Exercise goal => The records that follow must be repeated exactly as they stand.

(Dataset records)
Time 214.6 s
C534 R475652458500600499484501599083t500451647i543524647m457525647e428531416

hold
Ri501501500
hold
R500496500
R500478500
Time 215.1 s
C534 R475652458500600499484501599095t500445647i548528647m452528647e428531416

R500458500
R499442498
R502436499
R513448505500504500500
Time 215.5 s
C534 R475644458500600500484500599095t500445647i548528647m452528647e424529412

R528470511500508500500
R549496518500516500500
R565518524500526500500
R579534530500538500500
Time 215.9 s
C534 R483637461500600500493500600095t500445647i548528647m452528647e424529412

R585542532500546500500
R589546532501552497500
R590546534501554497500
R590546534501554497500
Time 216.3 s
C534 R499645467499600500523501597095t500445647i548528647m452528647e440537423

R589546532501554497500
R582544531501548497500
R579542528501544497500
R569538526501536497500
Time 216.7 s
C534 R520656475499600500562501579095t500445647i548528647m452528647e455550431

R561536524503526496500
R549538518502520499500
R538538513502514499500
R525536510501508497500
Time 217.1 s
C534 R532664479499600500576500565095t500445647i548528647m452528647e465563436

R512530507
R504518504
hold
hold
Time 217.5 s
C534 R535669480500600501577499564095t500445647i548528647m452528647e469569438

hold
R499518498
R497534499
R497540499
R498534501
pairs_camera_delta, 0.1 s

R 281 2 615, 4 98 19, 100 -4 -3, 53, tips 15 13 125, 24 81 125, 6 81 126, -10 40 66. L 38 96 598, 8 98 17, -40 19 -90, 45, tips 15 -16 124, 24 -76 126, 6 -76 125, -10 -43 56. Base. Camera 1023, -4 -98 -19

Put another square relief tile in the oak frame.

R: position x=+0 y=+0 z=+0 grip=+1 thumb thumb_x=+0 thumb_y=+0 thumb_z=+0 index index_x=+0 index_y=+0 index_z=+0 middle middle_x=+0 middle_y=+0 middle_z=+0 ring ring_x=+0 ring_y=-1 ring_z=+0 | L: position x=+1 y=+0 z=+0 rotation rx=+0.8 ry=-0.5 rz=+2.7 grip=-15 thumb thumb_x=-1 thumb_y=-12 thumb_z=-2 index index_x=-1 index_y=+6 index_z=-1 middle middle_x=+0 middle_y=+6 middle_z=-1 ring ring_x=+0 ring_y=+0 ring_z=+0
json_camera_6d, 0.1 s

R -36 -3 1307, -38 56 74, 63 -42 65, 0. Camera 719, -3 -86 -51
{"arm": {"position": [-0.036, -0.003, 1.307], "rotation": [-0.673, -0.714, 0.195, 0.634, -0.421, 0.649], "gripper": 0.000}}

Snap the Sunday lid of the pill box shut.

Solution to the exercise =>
Time 214.6 s
C534 R475652458500600499484501599083t500451647i543524647m457525647e428531416

hold
Ri501501500
hold
R500496500
R500478500
Time 215.1 s
C534 R475652458500600499484501599095t500445647i548528647m452528647e428531416

R500458500
R499442498
R502436499
R513448505500504500500
Time 215.5 s
C534 R475644458500600500484500599095t500445647i548528647m452528647e424529412

R528470511500508500500
R549496518500516500500
R565518524500526500500
R579534530500538500500
Time 215.9 s
C534 R483637461500600500493500600095t500445647i548528647m452528647e424529412

R585542532500546500500
R589546532501552497500
R590546534501554497500
R590546534501554497500
Time 216.3 s
C534 R499645467499600500523501597095t500445647i548528647m452528647e440537423

R589546532501554497500
R582544531501548497500
R579542528501544497500
R569538526501536497500
Time 216.7 s
C534 R520656475499600500562501579095t500445647i548528647m452528647e455550431

R561536524503526496500
R549538518502520499500
R538538513502514499500
R525536510501508497500
Time 217.1 s
C534 R532664479499600500576500565095t500445647i548528647m452528647e465563436

R512530507
R504518504
hold
hold
Time 217.5 s
C534 R535669480500600501577499564095t500445647i548528647m452528647e469569438

hold
R499518498
R497534499
R497540499
R498534501
pairs_camera_delta, 0.1 s

R 281 2 615, 4 98 19, 100 -4 -3, 53, tips 15 13 125, 24 81 125, 6 81 126, -10 40 66. L 38 96 598, 8 98 17, -40 19 -90, 45, tips 15 -16 124, 24 -76 126, 6 -76 125, -10 -43 56. Base. Camera 1023, -4 -98 -19

Put another square relief tile in the oak frame.

R: position x=+0 y=+0 z=+0 grip=+1 thumb thumb_x=+0 thumb_y=+0 thumb_z=+0 index index_x=+0 index_y=+0 index_z=+0 middle middle_x=+0 middle_y=+0 middle_z=+0 ring ring_x=+0 ring_y=-1 ring_z=+0 | L: position x=+1 y=+0 z=+0 rotation rx=+0.8 ry=-0.5 rz=+2.7 grip=-15 thumb thumb_x=-1 thumb_y=-12 thumb_z=-2 index index_x=-1 index_y=+6 index_z=-1 middle middle_x=+0 middle_y=+6 middle_z=-1 ring ring_x=+0 ring_y=+0 ring_z=+0
json_camera_6d, 0.1 s

R -36 -3 1307, -38 56 74, 63 -42 65, 0. Camera 719, -3 -86 -51
{"arm": {"position": [-0.036, -0.003, 1.307], "rotation": [-0.673, -0.714, 0.195, 0.634, -0.421, 0.649], "gripper": 0.000}}

Snap the Sunday lid of the pill box shut.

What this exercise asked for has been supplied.